欧州委員会は、当該企業結合を共通市場と合致するものとするよう修正する確約を条件として、企業結合を承認する決定をなすことができる。さらに、決定において、当該確約を遵守させるための条件や義務を規定することができる。一般に欧州委員会は、第三者へのライセンスの付与といった将来の行為について確約する行為的問題解消措置(Behavioral Remedies)よりも、事業分離のような構造的問題解消措置(Structured Remedies)をより適切なものと考えている。

問題解消措置設計の目的

EUにおいて、問題解消措置設計により、競争当局が当該企業結合を承認した事例の蓄積があることに加え、問題解消措置告示が制定されていることである。告示によると、「当該会社の市場シェアを低減させること、および、企業結合により支配的地位が形成・強化された結果、歪曲された有効な競争を回復すること」が問題解消措置設計の目的とされている。この告示に関しては、問題解消措置へのアプローチの透明性を著しく高めたとの評価もある。

問題解消措置が認められるための一般的な要件

EUでは、問題解消措置は、有効な競争の条件を恒久的に回復するものでなければならない、競争上の問題を生じさせるものであってはならない、比較的短期間で有効に実行できるものでなければならない、という要件が必要と判断されている。

問題解消措置の実効性確保手段

EU競争当局は、問題解消措置告示に記述されており、問題解消措置の実効性確保に努めているといえる。
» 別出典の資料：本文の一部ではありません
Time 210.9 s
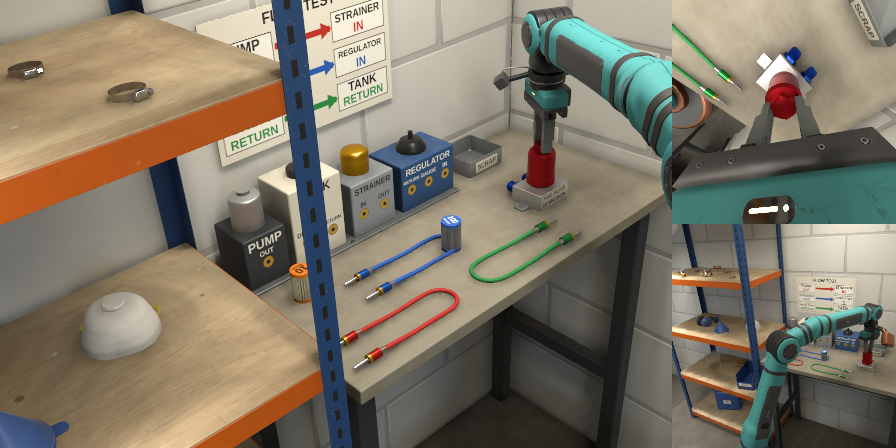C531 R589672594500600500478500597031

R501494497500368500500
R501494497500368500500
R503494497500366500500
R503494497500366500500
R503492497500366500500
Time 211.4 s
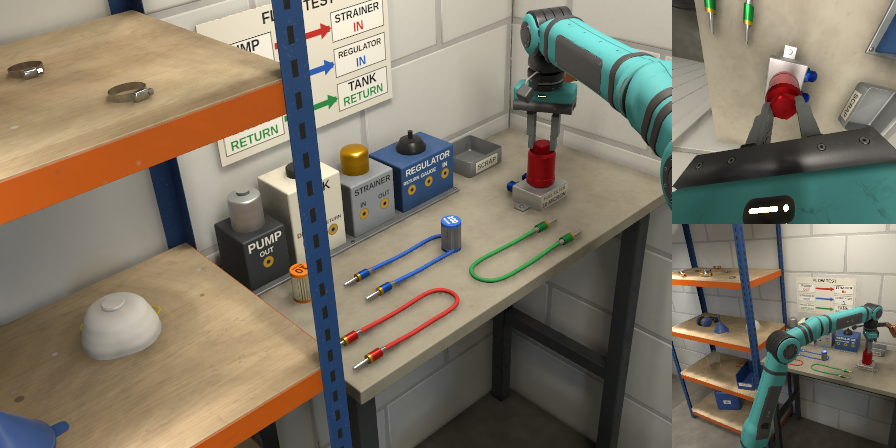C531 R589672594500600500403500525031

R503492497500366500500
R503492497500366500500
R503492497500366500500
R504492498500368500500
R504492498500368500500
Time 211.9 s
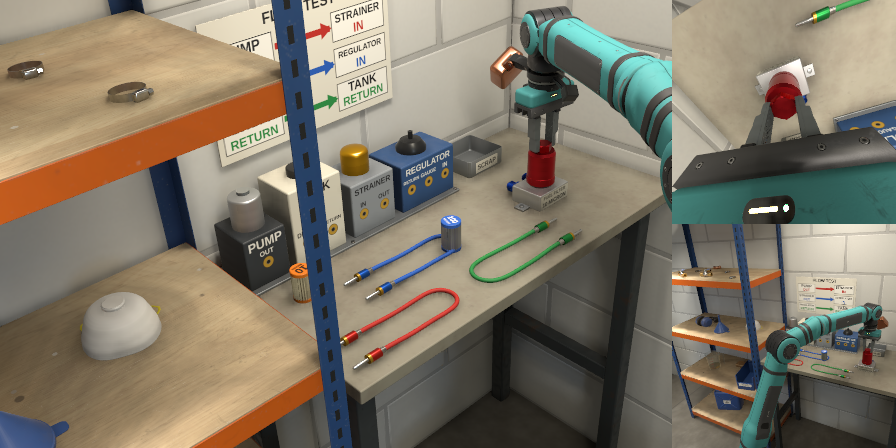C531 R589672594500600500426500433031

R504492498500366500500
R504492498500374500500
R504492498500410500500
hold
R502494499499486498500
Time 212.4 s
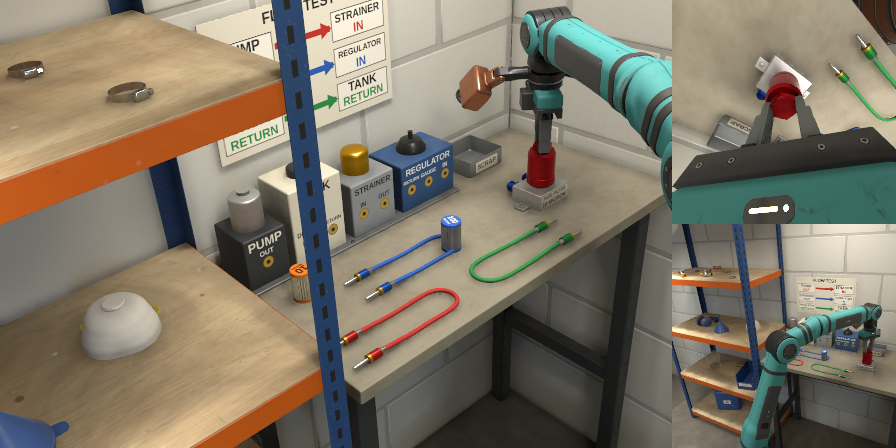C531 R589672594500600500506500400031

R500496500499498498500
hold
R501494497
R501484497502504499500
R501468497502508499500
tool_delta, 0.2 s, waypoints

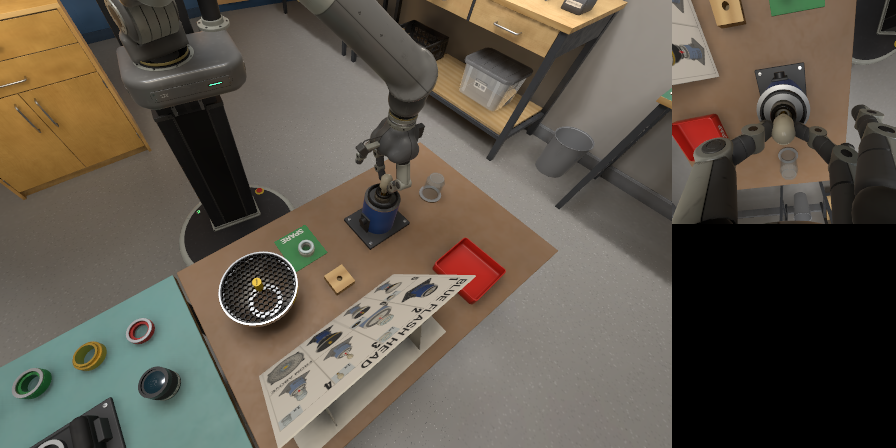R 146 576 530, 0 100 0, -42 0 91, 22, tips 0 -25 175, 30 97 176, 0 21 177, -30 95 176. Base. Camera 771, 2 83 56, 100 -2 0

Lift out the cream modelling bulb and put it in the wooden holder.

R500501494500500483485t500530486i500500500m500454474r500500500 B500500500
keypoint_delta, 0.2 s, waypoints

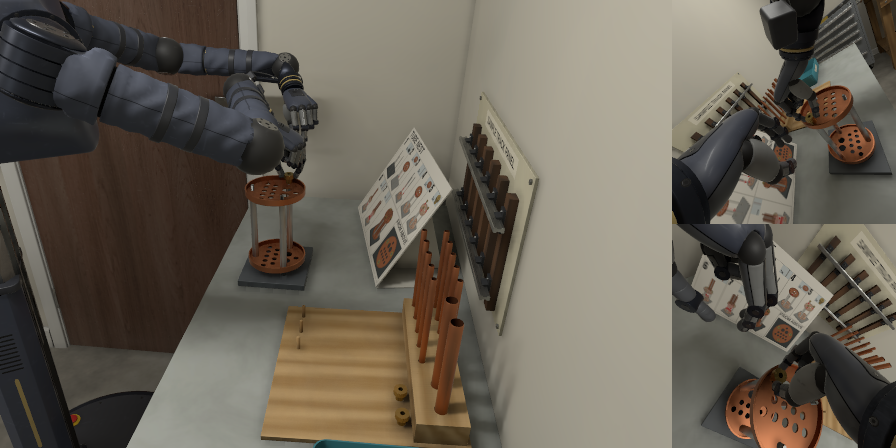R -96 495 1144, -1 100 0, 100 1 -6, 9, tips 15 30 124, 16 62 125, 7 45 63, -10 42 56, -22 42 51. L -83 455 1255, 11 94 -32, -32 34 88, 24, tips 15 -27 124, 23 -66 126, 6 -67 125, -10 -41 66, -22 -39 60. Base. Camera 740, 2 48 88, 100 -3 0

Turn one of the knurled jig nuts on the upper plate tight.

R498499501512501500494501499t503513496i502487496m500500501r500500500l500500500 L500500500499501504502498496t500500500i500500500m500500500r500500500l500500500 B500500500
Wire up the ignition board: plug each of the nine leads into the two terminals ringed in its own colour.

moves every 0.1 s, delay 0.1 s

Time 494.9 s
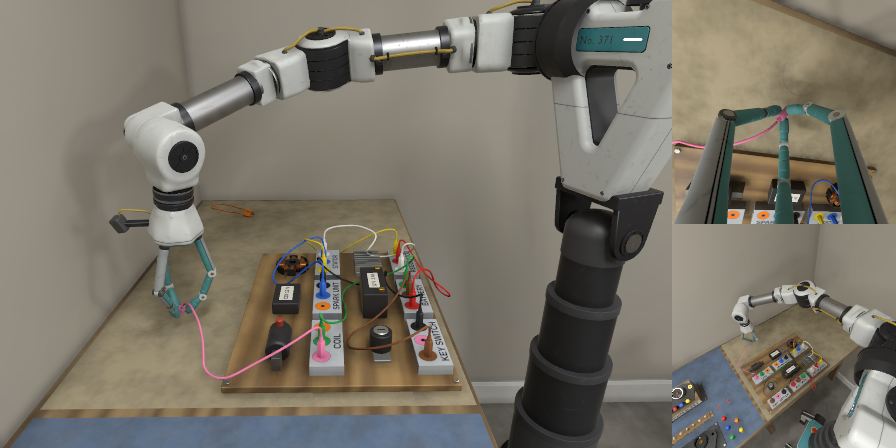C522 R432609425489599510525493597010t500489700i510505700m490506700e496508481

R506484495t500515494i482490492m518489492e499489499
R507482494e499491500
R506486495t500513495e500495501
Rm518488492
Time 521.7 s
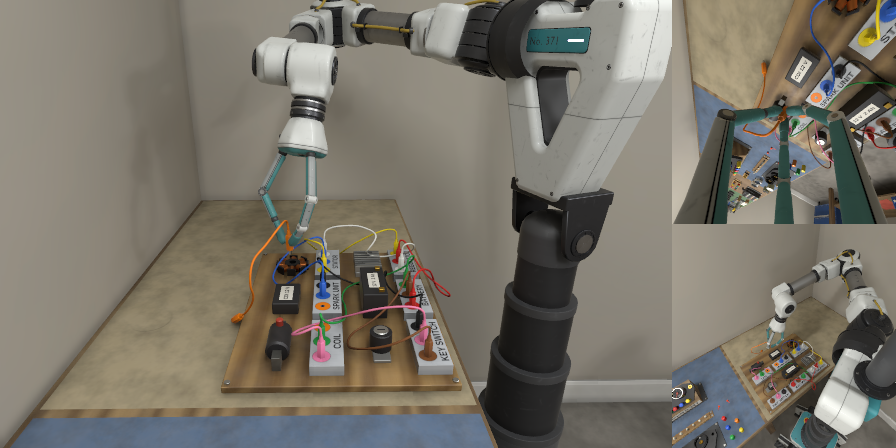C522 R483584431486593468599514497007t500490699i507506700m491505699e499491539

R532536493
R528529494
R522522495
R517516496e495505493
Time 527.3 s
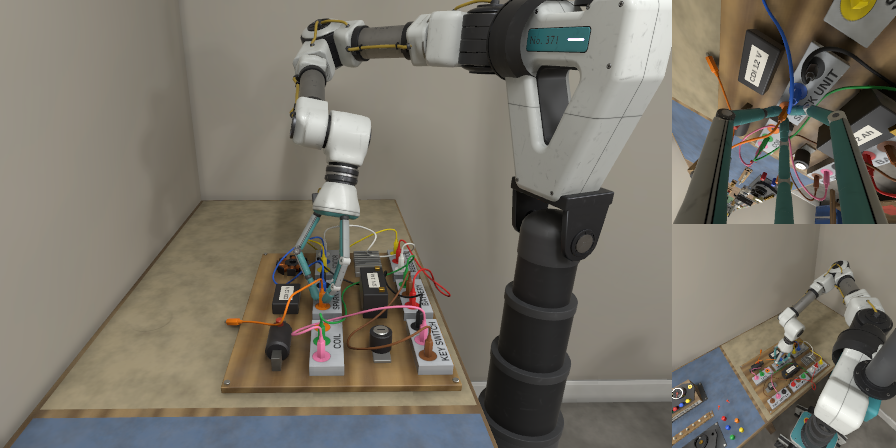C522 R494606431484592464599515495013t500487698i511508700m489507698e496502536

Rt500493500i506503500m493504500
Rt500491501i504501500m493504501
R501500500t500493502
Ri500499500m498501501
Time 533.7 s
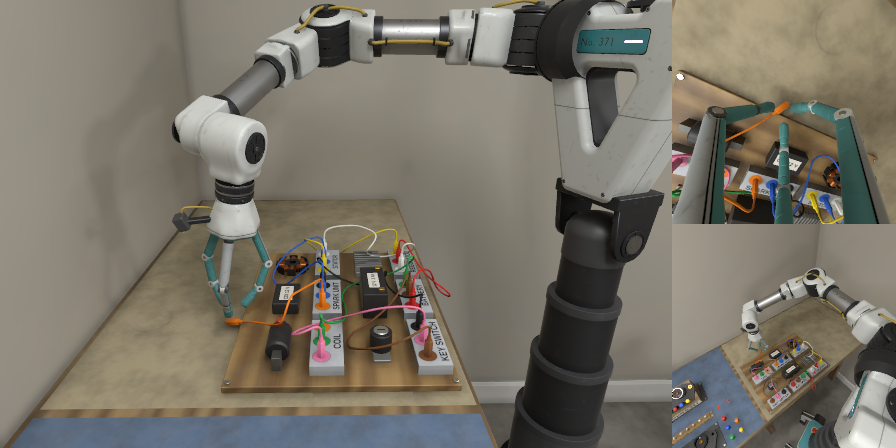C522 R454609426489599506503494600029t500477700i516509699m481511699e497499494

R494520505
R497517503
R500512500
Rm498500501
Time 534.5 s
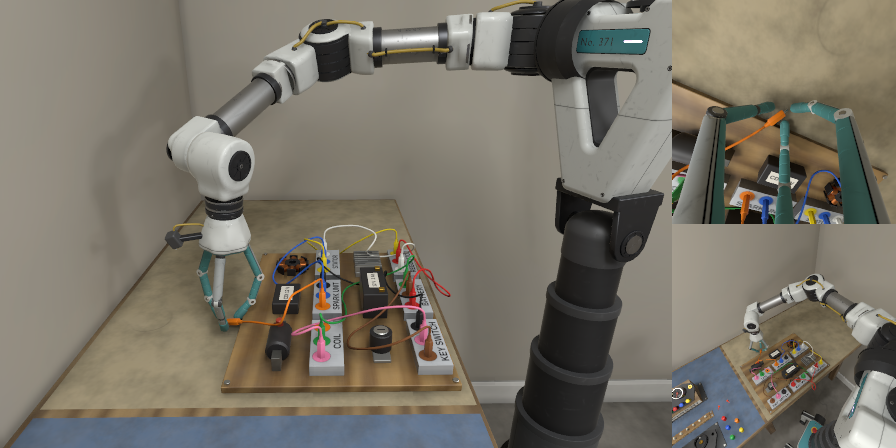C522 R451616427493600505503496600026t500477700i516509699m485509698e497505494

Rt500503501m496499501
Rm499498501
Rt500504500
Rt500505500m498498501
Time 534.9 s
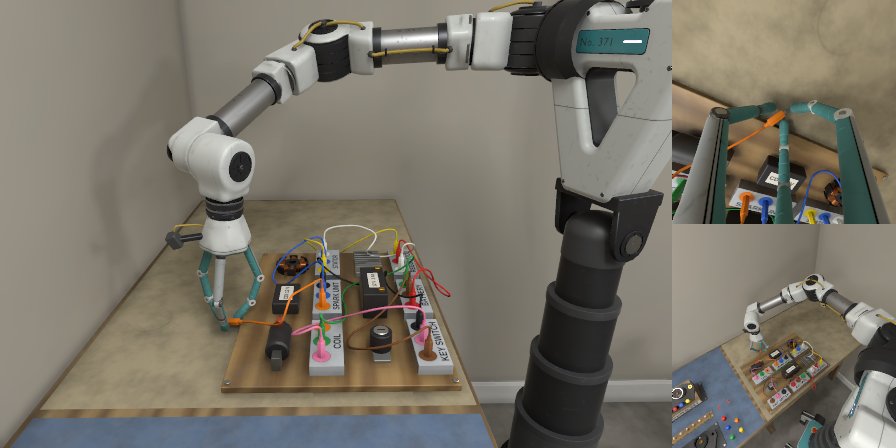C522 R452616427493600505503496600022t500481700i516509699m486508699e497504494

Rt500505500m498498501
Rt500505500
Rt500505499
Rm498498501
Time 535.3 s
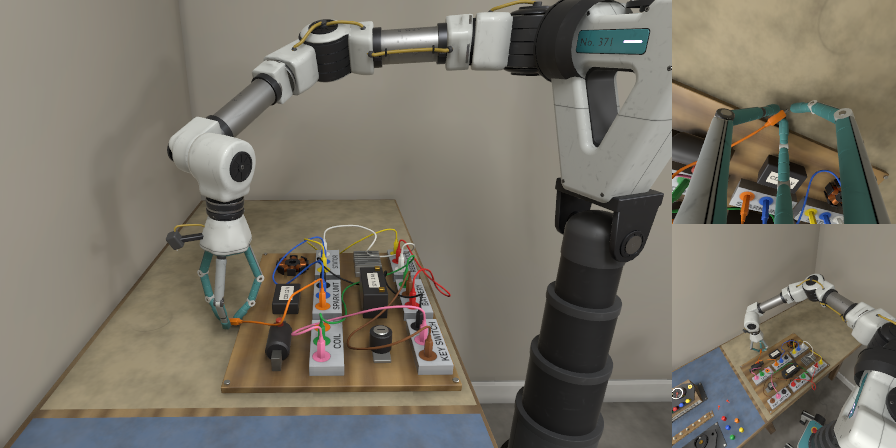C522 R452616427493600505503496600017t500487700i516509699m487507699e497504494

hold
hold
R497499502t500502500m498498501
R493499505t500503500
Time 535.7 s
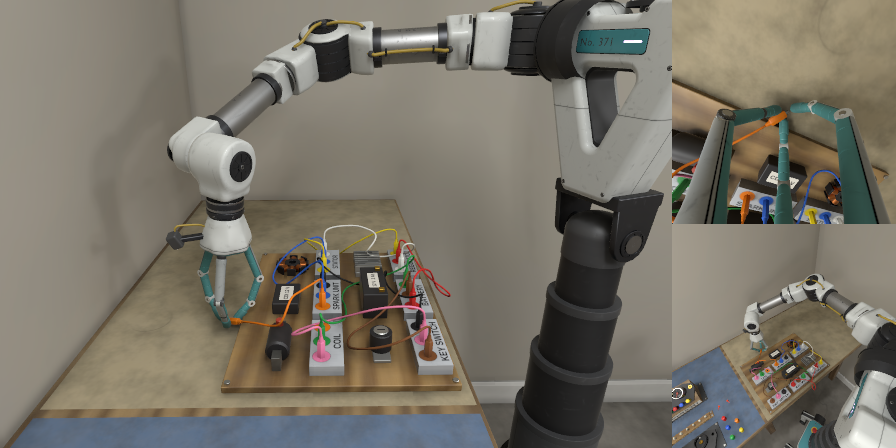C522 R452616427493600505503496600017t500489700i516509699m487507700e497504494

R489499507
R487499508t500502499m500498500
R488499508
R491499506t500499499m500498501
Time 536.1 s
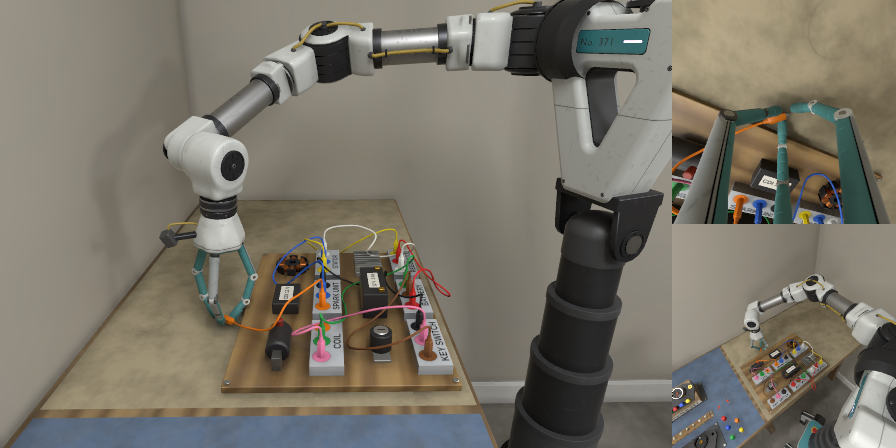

具体的に、実効性確保手段として、fix-it-firstアプローチの利用、mix-and-matchアプローチの利用、up-front-buyerの利用、crown jewel(王冠宝石条項)の設定、monitoring trustee(監視役の受託者)の利用、第三者による請求システムの利用、及び紛争解決メカニズムの利用など、たくさんの手段が用いられています。

次回の報告について、問題解消措置に関する各論(典型例としての事業分割、データ分析で企業結合の典型型とその型で付随された問題解消措置の内容を読み出すこと、特に混合合併について)、と中国現行法への示唆などを報告する予定です。